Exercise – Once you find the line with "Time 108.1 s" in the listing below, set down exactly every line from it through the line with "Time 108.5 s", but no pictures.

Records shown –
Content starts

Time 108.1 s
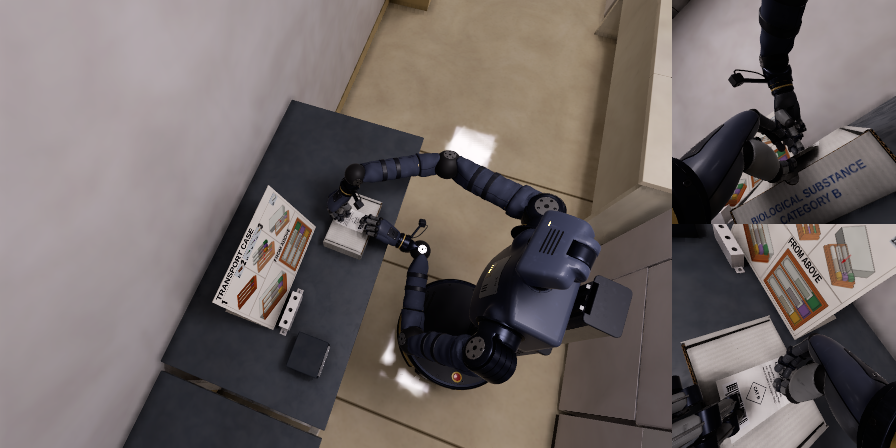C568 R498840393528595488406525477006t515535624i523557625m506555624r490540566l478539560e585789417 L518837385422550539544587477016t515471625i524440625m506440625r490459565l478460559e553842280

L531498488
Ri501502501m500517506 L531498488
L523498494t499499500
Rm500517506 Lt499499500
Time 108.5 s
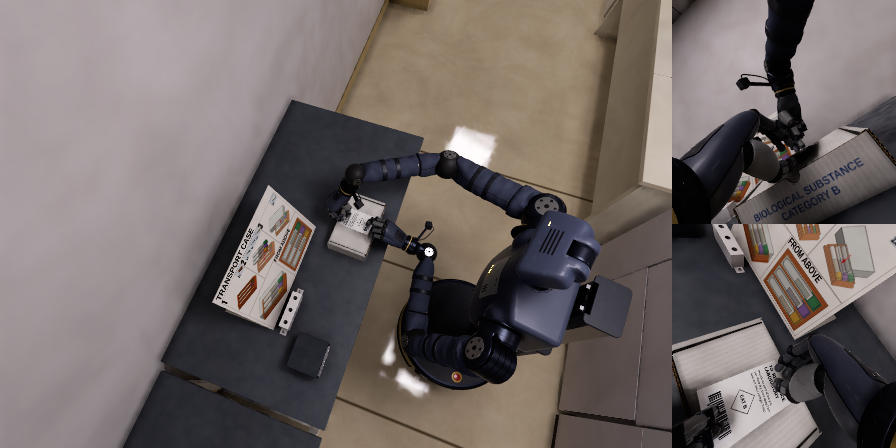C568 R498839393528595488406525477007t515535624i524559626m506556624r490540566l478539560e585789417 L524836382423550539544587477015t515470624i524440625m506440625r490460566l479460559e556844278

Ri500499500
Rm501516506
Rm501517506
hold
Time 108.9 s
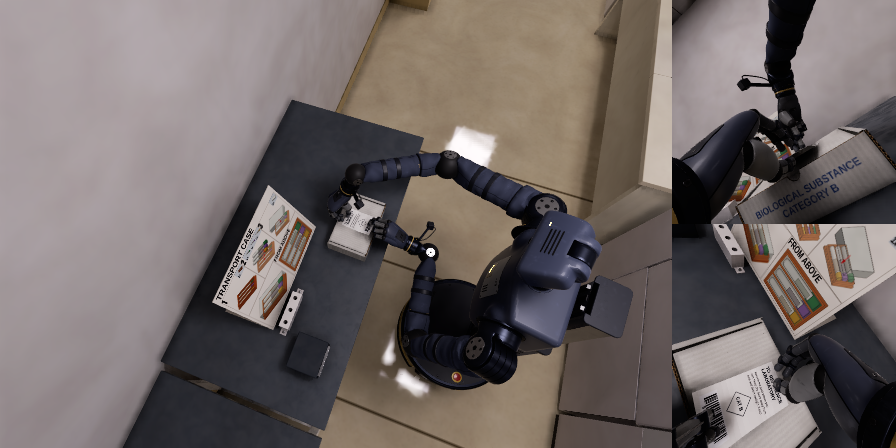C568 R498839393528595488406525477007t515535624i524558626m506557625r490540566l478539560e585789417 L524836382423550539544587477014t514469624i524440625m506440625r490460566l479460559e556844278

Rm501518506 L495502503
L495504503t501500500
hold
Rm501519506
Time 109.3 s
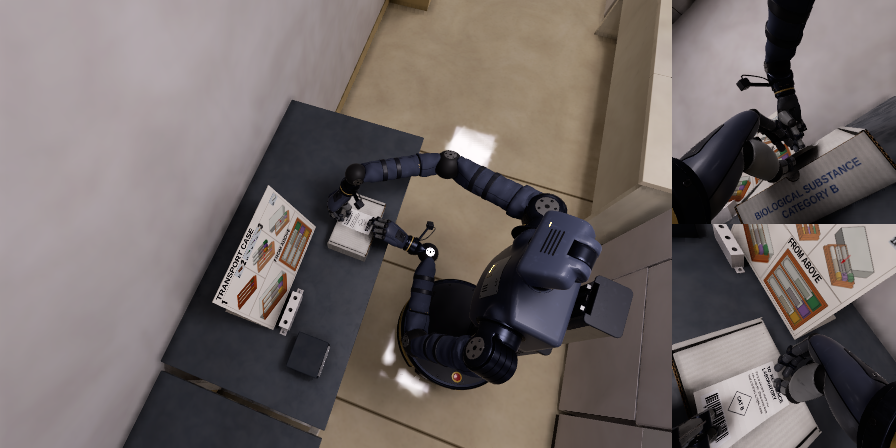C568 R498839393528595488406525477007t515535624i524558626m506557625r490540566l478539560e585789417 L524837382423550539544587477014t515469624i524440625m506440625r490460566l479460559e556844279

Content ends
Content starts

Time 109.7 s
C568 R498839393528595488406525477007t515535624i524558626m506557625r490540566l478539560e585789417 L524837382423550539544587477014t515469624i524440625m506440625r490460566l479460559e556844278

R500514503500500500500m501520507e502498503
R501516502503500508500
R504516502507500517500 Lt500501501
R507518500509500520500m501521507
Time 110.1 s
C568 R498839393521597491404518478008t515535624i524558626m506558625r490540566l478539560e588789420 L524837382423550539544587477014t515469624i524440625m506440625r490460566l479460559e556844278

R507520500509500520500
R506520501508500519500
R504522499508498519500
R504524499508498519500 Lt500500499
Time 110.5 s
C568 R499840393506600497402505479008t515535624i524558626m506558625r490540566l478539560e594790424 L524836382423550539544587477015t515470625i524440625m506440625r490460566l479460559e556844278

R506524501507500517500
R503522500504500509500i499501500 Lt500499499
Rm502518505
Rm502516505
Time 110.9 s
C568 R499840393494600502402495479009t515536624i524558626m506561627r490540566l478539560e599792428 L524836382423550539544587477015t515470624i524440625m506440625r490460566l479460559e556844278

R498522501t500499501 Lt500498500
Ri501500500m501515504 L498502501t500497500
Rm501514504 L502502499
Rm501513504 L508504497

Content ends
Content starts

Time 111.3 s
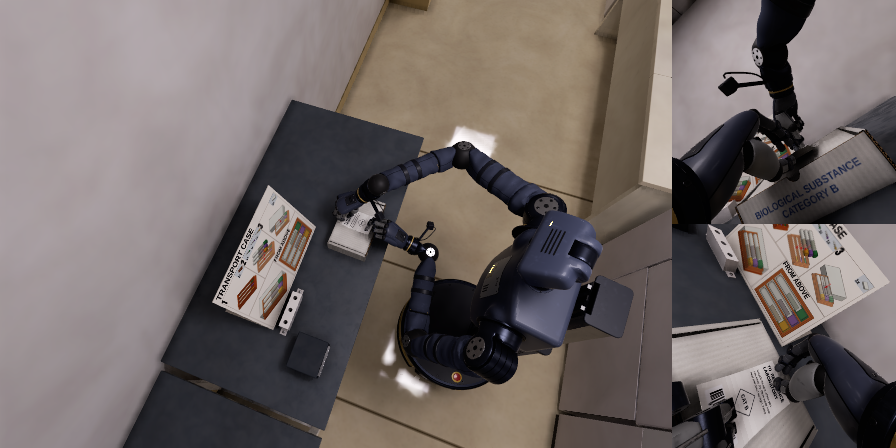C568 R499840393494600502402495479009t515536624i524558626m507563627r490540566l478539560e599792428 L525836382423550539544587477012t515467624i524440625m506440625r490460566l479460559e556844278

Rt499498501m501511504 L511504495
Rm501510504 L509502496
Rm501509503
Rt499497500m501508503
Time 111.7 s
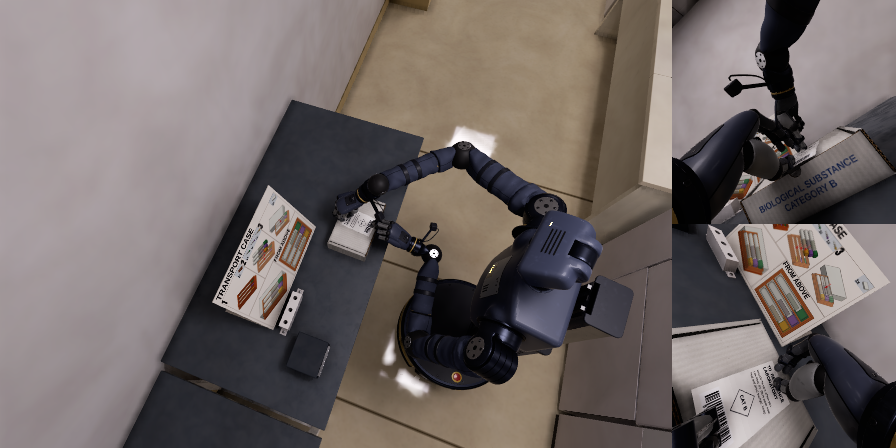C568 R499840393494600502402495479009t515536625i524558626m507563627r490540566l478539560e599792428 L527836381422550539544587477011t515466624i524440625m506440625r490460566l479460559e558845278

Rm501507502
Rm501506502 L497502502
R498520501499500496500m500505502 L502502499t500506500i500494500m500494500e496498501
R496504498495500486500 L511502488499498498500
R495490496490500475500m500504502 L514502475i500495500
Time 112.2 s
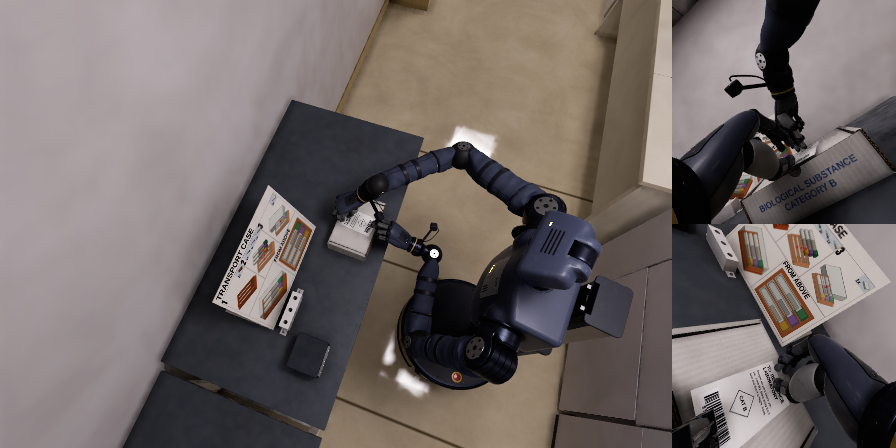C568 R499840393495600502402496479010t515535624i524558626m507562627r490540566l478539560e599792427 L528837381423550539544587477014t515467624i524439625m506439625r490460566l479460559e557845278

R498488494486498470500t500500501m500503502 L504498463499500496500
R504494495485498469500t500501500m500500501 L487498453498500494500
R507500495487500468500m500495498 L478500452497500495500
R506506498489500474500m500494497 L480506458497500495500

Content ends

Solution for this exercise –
Time 108.1 s
C568 R498840393528595488406525477006t515535624i523557625m506555624r490540566l478539560e585789417 L518837385422550539544587477016t515471625i524440625m506440625r490459565l478460559e553842280

L531498488
Ri501502501m500517506 L531498488
L523498494t499499500
Rm500517506 Lt499499500
Time 108.5 s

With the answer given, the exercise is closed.